Titanic is laden with mannered theatricality, placeholder dialogue, and a deadening subservience to a plot that intrudes on the historic record like an on-set heckler. We’re beholden to this irrelevant sideshow while the real story unfolds in the background. Human tragedy is reduced to ambient noise. Forget women and children, what about truth and realism first?
These are just Titanic’s design flaws – the slag in the rivets, its moral difficulties are more pronounced. From the moment he carelessly desecrated a grave site with his submersible, collapsing the wall to Captain Smith’s quarters on his first dive to the wreck, an incident that must have aged the oceanographer Robert Ballard who’d discovered it in tact ten years earlier, Cameron was already in deep water. But it was his decision to defame the dead that made his movie reprehensible.
His treatment of Bruce Ismay, the White Star Line’s managing director, here branded a coward for saving his own life, dotted the I and crossed the T of a monster Titanic myth. William Murdoch, the ship’s unlucky first officer, is made a murderer in his dying minutes, going on to blow his brains out (a portrayal for which Fox vice-president Scott Neeson was forced to apologise). This raises serious questions about a filmmaker’s responsibility to the dead; questions Cameron defensively dodged in later years with fatuous talk of “reflecting our basic emotional fabric” and “universals of human experience”. It didn’t occur to the maestro that history demanded more of him than wringing crocodile tears from pliable audience members, that you don’t need universals when you have specifics.
A $18m conversion to 3D does nothing to address these defects but it’s a highly useful reminder of another incident that vividly illustrates Cameron’s lack of trust in real feeling, and his propensity to fake it, the myth maker who never stops working, even when events demand it.

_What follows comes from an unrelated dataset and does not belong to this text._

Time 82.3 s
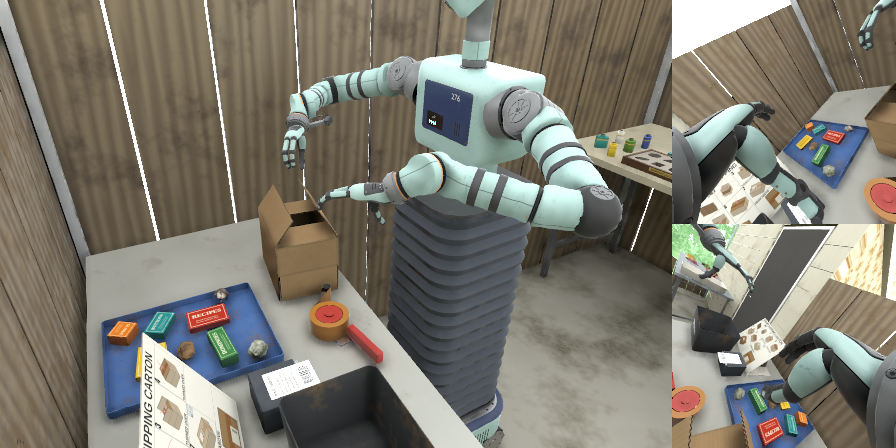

In his 2003 documentary, Ghosts of the Abyss, in which stereoscopic shots of the Titanic’s wreck were overlaid with intrusive and unnecessary dramatised vignettes, one scene has a troubled Bill Paxton meekly approach the director as he emerges from a dive on what we’re told is September 11th 2001. “It’s the worst terrorist attack in history, Jim” says Paxton, sounding like an auditionee for a bleak remake of Star Trek. It’s a line that sounds suspiciously retrospective. No doubt Cameron would argue that it represented the truth of the moment, which is different from the requirement for it to be true, but this is his problem. He doesn’t know the difference. Titanic documents that failing, not the reality of that awful night on the Atlantic.